Q76 Katherine Fletcher: Do you concur, Professor Sheikh, that it is effectively a system that is regulating to prevent illegitimate access, as opposed to preventing positive, secure access. Is that your experience of it?
Professor Sheikh: Yes, I would concur. Quite often, the easier decision to make, from a data controller’s perspective, is that it is safest not to share. We need to really move away from that position to one where the default is that the expectation is to share.
There are other dimensions to this too. We quite often look at this from an academic perspective; individual research teams will think of a dataset that has been generated as their own, proprietary interest. As datasets are funded, and research is funded, the expectation, again, should be that the default position is data sharing. As we are developing our ethics applications, for example, again, consent models should be really working in data-reuse considerations right from the outset. The whole system, at the moment, is on the back foot, and we need to get it on the front foot.
Q77 Katherine Fletcher: That is a helpful segue into my second question. I am very struck by a lot of the British public’s concerns about these big businesses coming in and taking their data. It is a well-grounded sense—which I agree with—of, “I’m not having these people making a profit and getting something for nothing.” A way to bridge that is the idea of an altruistic act with something that they can see, as a beneficiary.
I am very struck by the idea of a sovereign health fund. Professor Sheikh, I will come to you first, because you are obviously dealing with this day-to-day. If we could incentivise the British public to give up their data—with some safeguards on some known issues—because it will not only benefit outcomes but help pay for the NHS in the future, with all of the commercial revenues from the IPO, or whatever, is that something that you could work with to achieve your aims?
Professor Sheikh: I am very supportive of that suggestion. If we take a 10 or 15-year time horizon, the majority of the data that we will be talking about are going to be generated by citizens themselves, working through apps and so on.

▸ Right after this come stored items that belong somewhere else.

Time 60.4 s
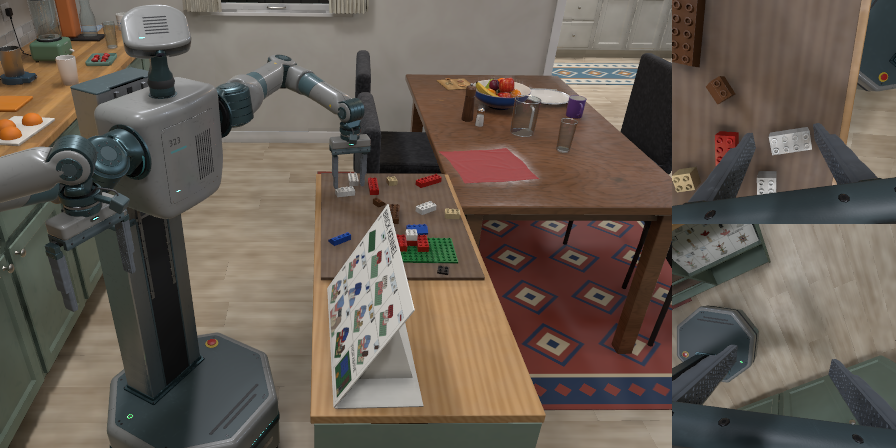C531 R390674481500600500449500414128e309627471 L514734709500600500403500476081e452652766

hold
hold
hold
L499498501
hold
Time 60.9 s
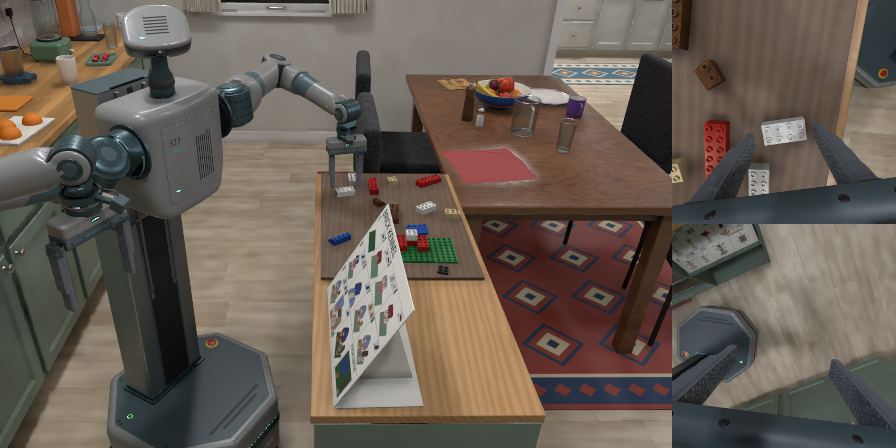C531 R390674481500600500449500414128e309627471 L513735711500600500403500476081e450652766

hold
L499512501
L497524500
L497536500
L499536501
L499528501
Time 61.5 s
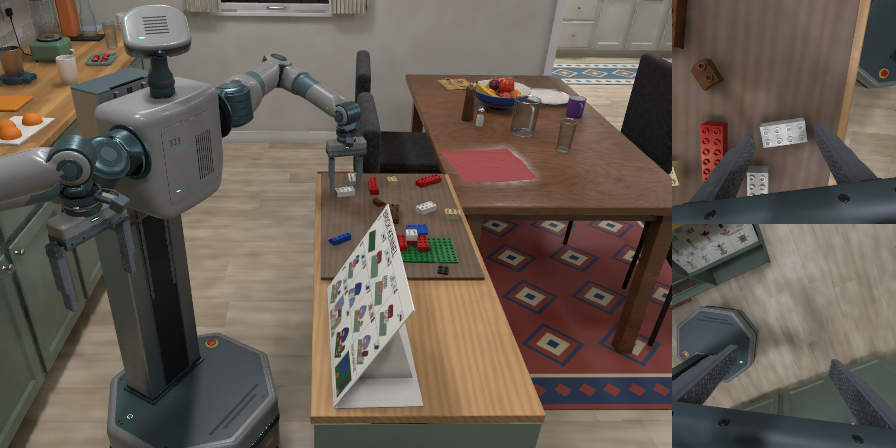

NHS data are going to be a small proportion of the data ecosystem. Industry is fundamental to this. You have heard at length about the five safes. A lot of this can be regulated—what projects, what people, what kind of outputs and what uses. Some way of sharing the benefits when industry is accessing data is only fair and right, and it is something that the British public would get behind.
Q78 Katherine Fletcher: Thank you very much, Professor Sheikh. If we could find a model where people pay to subscribe to the data to get those revenues to our NHS or health services early, as well as a benefit over 10 to 15 years as ideas turn to proven concepts turn to commercial, would you support that?
Professor Sheikh: Yes.
Katherine Fletcher: Cracking.
Chair: Thank was the most concise answer of the day, but it was very clear. I thank Professor Molloy and Professor Sheikh, and all our witnesses, who have got our inquiry off to a cracking start today. We are grateful. That concludes this meeting of the Science and Technology Committee.